After treatment for bone cancer ends, talk with your doctor about developing a follow-up care plan. This plan may include regular physical examinations and/or medical tests to monitor your recovery for the coming months and years. For bone cancer, follow-up care typically includes general physical examinations, blood tests, and imaging studies (such as a bone scan, CT scan, or x-rays) to check for signs that the cancer has come back. Tell your doctor about any new symptoms, such as swelling or bone pain, because they may be signs that the cancer has come back or signs of other medical conditions.
Patients who undergo surgery for bone cancer, particularly amputation, often need physical therapy and other types of rehabilitative therapies. For more information, read Cancer Rehabilitation.
People recovering from bone cancer are encouraged to follow established guidelines for good health, such as maintaining a healthy weight, not smoking, eating a balanced diet, and having recommended cancer screening tests. Talk with your doctor to develop a plan that is best for your needs. For bone cancer survivors who smoke, quitting smoking may help recovery and reduce the risk of cancer recurrence. Learn more about Tobacco. Moderate exercise can help you rebuild your strength and energy level. Talk with your doctor about helping you create an appropriate exercise plan based upon your needs, physical abilities, and fitness level. Learn more about Healthy Living After Cancer.
Research for bone cancer is ongoing. The following advances may still be under investigation in clinical trials and may not be approved or available at this time. Always discuss all diagnostic and treatment options with your doctor.
Intraoperative radiation therapy. Clinical trials are evaluating the usefulness of radiation therapy given inside the body during surgery for some Ewing’s tumors. This is called intraoperative radiation therapy or internal radiation therapy.
Myeloablative therapy. A supplement to the treatment options for Ewing’s tumors is myeloablative therapy with stem cell support. Myeloablative therapy, an intense regimen of chemotherapy, destroys all cells that are dividing rapidly. This includes cancer cells but also some normal cells. Stem cells are cells that create all other types of cells in the body. They may be given to the patient after myeloablative therapy to boost the patient’s recovery.
Regular communication with your doctor is important in making informed decisions about your health care. Consider asking the following questions of your doctor:
What type of bone cancer do I have?
What stage is the bone cancer? What does that mean?

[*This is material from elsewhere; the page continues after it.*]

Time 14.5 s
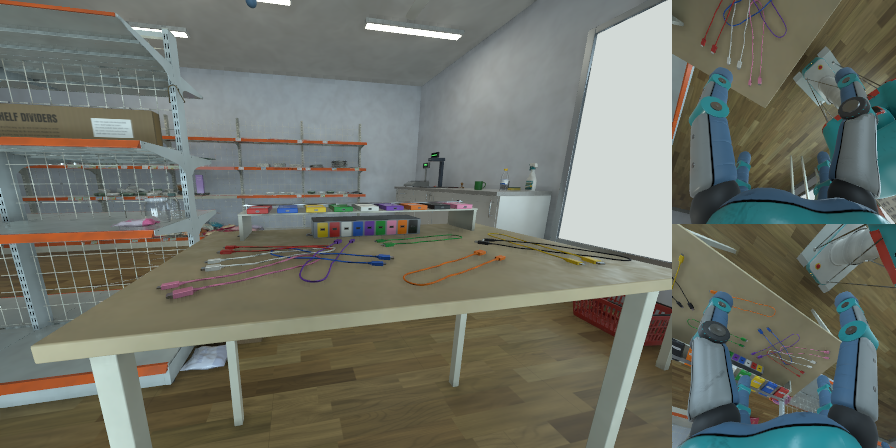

Where exactly is the cancer located?
Can you explain my pathology report (laboratory test results) to me?
What are my treatment options?
What clinical trials are open to me?
Which treatment option do you recommend? Why?
What are the possible side effects of this treatment, both in the short term and the long term?
What is the expected timeline for my treatment plan?
How will this treatment affect my daily life? Will I be able to work, exercise, and perform my usual activities?
What follow-up tests will I need, and how often will I need them?
What support services are available to me? To my family?